Want to know how generative AI works?
Imagine a newborn child. Now, just for fun, imagine that this child – we’ll call him Karl – is born with the ability to read. I know, no way, but suspend your disbelief for just a second.
So Karl can read. And by the way, he can read really, really fast.
Now, just for fun, let’s give poor Karl the entire contents of the internet to read. All of it.
Task done, everything Karl knows is from the internet.
Most infants learn basic, foundational things as they grow up. “Hey look, I’ve got hands! Oh wow, feet too! The dog’s got four legs… and a tail…and it barks!”
But Karl never learned these things. Karl only knows what he read on the internet. So if we ask Karl to write an RFP (Request for Proposal, a common business document) that’s like others our company has written, he’ll probably do a fantastic job. Why? Because he’s read zillions of them, knows what they look like, and can replicate the pattern.

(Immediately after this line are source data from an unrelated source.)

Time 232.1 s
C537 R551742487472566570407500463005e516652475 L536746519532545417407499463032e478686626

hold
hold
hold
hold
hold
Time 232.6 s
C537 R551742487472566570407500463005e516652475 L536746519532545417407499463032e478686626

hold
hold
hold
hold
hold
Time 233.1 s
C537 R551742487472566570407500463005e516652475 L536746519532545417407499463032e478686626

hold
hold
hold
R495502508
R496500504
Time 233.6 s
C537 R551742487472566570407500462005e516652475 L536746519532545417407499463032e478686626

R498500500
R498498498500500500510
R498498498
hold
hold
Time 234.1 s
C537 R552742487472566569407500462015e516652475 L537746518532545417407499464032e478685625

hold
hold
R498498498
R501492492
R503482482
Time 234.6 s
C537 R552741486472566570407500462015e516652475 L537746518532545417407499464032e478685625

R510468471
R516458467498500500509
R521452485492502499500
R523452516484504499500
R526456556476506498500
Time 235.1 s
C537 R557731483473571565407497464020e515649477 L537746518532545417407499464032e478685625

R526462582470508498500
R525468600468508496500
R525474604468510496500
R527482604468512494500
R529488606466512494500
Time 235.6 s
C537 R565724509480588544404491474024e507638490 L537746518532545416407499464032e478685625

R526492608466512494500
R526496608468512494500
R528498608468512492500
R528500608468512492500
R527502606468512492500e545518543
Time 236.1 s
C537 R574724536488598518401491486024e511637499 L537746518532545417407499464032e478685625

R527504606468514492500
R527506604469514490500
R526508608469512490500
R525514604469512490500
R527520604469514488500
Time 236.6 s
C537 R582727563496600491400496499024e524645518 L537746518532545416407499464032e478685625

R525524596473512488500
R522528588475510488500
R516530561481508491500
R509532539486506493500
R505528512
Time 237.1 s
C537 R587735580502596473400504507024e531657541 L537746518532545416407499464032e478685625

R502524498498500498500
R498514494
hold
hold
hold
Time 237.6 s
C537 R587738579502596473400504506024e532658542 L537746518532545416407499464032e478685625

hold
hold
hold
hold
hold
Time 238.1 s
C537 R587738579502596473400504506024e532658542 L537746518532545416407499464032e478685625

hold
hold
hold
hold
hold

However, Karl can’t get common-sense relationships, as Gary Marcus elegantly pointed out in this blog post. As he notes, Karl may know that Joe’s mother is Mary, but is unable to deduce from that fact that (therefore) Mary’s son is Joe.
Nor can Karl do math: ask him to calculate 105 divided by 7 and unless he finds that exact example somewhere in the vast corpus of the internet, he’ll get it wrong.
Worse, he’ll very authoritatively return that wrong answer to you.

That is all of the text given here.